Я так подробно рассказываю об этом человеке, чтобы вызвать у читателей желание разобраться в характере достаточно сложном, как, вообще-то, характеры большинства людей; чтобы предостеречь от однозначных оценок (не только и не столько Блудова, но всех исторических персонажей, которых очень часто рисуют одной краской, навязывая сначала школьникам, а потом и вполне взрослым людям однобокое, примитивное представление о личности человека и его роли в истории). С этим мы сталкиваемся постоянно, и это становится причиной множества заблуждений, в том числе и опасных — история ведь имеет свойство повторяться. Вот поэтому мне и представляется самым продуктивным столкновение разных, часто кажущихся несовместимыми, мнений о человеке, в полном соответствии с гегелевской триадой: тезис — антитезис — синтез. И тогда сложное, непонятное становится яснее.
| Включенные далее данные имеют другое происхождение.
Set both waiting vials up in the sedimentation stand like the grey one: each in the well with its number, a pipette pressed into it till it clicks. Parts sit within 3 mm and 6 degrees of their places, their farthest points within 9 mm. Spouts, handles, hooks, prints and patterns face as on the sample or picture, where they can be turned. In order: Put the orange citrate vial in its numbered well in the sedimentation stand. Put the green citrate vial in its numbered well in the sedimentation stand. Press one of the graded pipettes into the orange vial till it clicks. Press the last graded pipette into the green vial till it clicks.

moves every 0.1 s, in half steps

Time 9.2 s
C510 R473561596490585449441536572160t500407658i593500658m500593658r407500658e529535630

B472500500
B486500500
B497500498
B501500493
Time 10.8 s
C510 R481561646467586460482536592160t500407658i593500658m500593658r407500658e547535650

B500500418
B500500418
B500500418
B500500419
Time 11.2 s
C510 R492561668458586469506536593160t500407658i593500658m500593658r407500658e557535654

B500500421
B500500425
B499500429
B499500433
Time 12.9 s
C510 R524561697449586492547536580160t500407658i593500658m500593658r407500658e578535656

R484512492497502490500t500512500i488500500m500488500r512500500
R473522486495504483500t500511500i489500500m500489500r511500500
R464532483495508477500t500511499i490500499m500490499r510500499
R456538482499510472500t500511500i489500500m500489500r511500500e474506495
Так вот, в доме непростого человека, способного быть и верным другом и предателем (в квартире второго этажа, той, что с балконом), и собиралось литературное общество, которое вошло в историю под именем «Арзамас». Организовано оно было в ответ на злобные выпады против преобразователя русского литературного языка Николая Михайловича Карамзина и его молодых последователей со стороны общества «Беседа любителей русского слова», объединявшего фанатичных приверженцев старины. Во главе «Беседы» стоял адмирал Шишков, человек, лишенный таланта и эрудиции, не знавший даже древнерусского языка, за который ратовал. Борьба между партиями приняла крайне острый характер: приверженцы Шишкова пустили в ход доносы, клевету и карикатуры. Карамзинисты тоже не оставались в долгу, хотя до подлостей никогда не опускались. Оно и понятно: в «Арзамас» вошли люди, давно связанные дружескими узами, принадлежавшие к одному поколению, к одному кругу — к интеллектуальной элите своего времени. Среди них были и братья Тургеневы. Пушкин писал: ««Арзамас» для меня нечто вроде Лицея — он дал нам Арзамасское братство». Точно так же относились к «Арзамасу» и Тургеневы. Так что их возмущение и обида на Блудова, товарища юности, вполне понятны.